His car was blocked, you see. And that rightfully so angered him. Someone in what turned out to be a pretty sweet grey BMW with license plate beginning with 7JBF had parked in an area with a no parking sign. He passed the lowly woman and went to a tall man and explained -- loudly -- his predicament. The man tried to appease him, saying he'd make an announcement as soon as this ceremony was over.

The monsignor could give a rat's ass about waiting. "I'll make the announcement myself," he said. "This clearly isn't a school event. Everyone here knows to follow signs."

I maneuvered him outside -- where his car was parked on the fuckin' lawn, dudes! -- and got the license plate of the offending car and he followed me back to the room.

"Do I need to make the announcement? I'm an hour late. Did you hear about the shooting of the police officer last night in San Francisco? I have to go see him."

I tell him -- again -- that we'll make the announcement. Could he please just wait one more minute?

A nicer woman tries to appease him by engaging him in conversation, "Oh, I'm so sorry to hear about him. I hope he's okay."

Gruffly, the monsignor notes the officer will be fine but, really, who the hell are you people and "I can't wait to meet the owner of that car."

When the ceremony is done, the tall man and I make the announcement. I quip about how Christian the monsignor is and how I hope the owner of the car makes it back alive.

My immediate reaction was to write a letter to the school and the monsignor and tell them exactly how fucking rude that man was. I'll grant you the guest should not have parked where he did. But, honestly, the demeanor of this man of God, representing not only the church but the school as well, was so inappropriate.
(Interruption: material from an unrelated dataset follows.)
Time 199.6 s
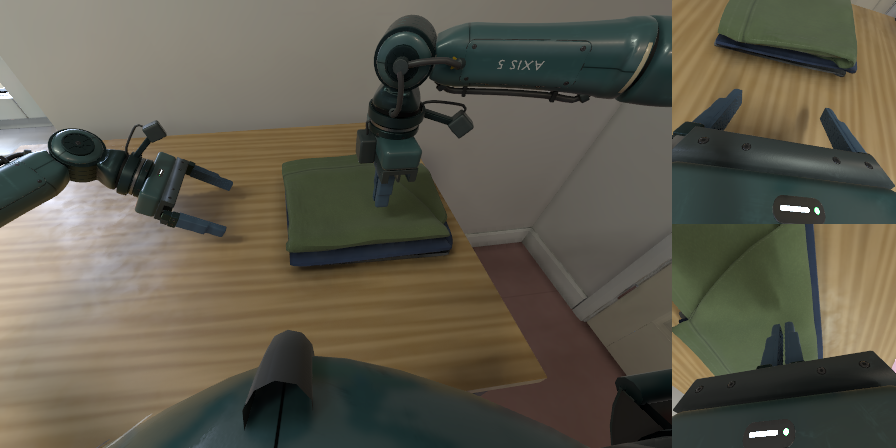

I will not write a letter. I will not get the JROTC blacklisted because the monsignor is a mighty dick. The world is filled with mighty dicks. I bet they have their own club. And their own secret handshake. 

Friday, October 14, 2016

I Believe

It is Youngest whom I want most of all to understand. He who has become so wrapped up in the election hysteria, watching debates as intently as I do and keeping up on the news nearly as much. He who wears his Trump T-shirt and enjoys entirely too much the interactions he has while wearing it. The fact that we know he wears it as an ironic statement does almost nothing for my disapproval of his wearing it. And, while I recognize that I am the adult in this relationship, I let him continue to wear it and fight his battles. I will value his political engagement and set aside the rest.

Or maybe I won't.

I won't.

He said to me last night that it is inexcusable that the Trump sexual harassment accusers waited as long as 30 years to speak up. He completely discounts the Jessica Leeds's story about her encounter with Trump on the plane. He can't imagine anyone not speaking up at the time.
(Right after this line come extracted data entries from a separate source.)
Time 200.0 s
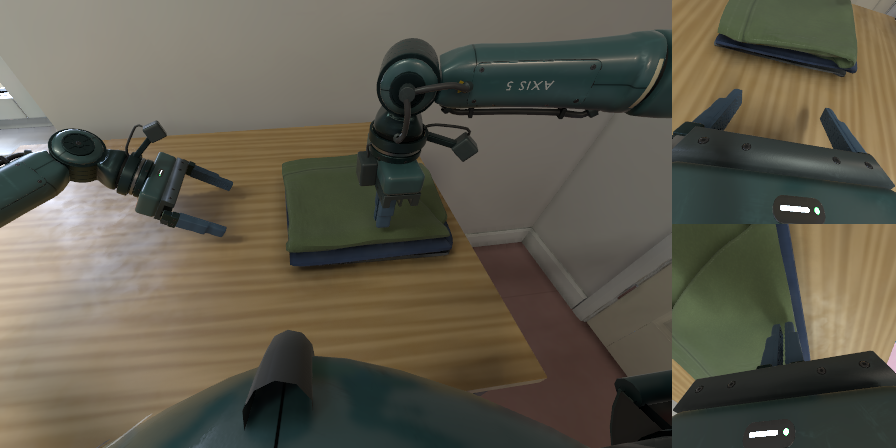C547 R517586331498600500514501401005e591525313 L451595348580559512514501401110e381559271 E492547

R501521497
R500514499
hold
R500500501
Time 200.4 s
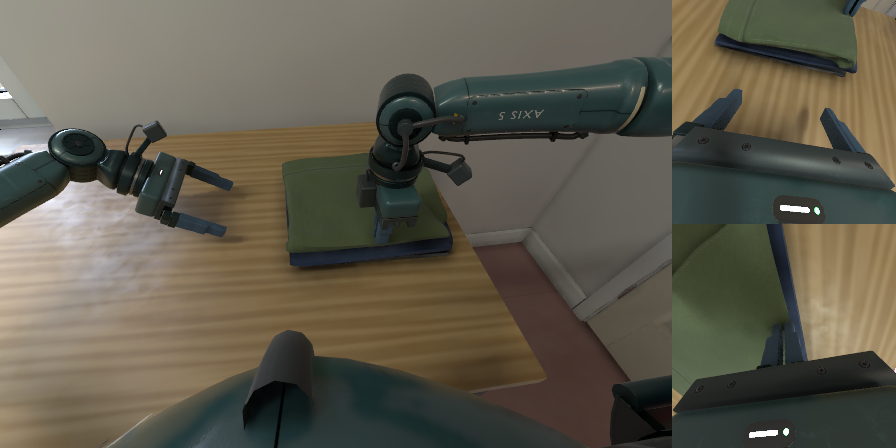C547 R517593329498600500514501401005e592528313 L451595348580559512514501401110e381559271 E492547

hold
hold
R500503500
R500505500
But I can imagine it. I lived it. For more than a year, more than a decade ago, I was harassed by a man in a position of power. And I did nothing about it as a means of self-preservation. I needed the job. I hated being in the situation I was in, no doubt about it. But I sucked it up. A number of us did. There really felt like there was no recourse.

Ultimately, when he went way too far with another woman, it all came crashing down. And you know what happened to him? Nothing. Sure, corporate sent him for a bit of counseling and he gave up drinking (at least around any employees for awhile). And he continued to run the company. And he continued to make me uncomfortable until I finally had the chance to leave.

Dear Youngest, it happens. The strongest women among us suck it up because we see what happens when we don't. Nothing.

It's time to bin the Trump shirt, honey.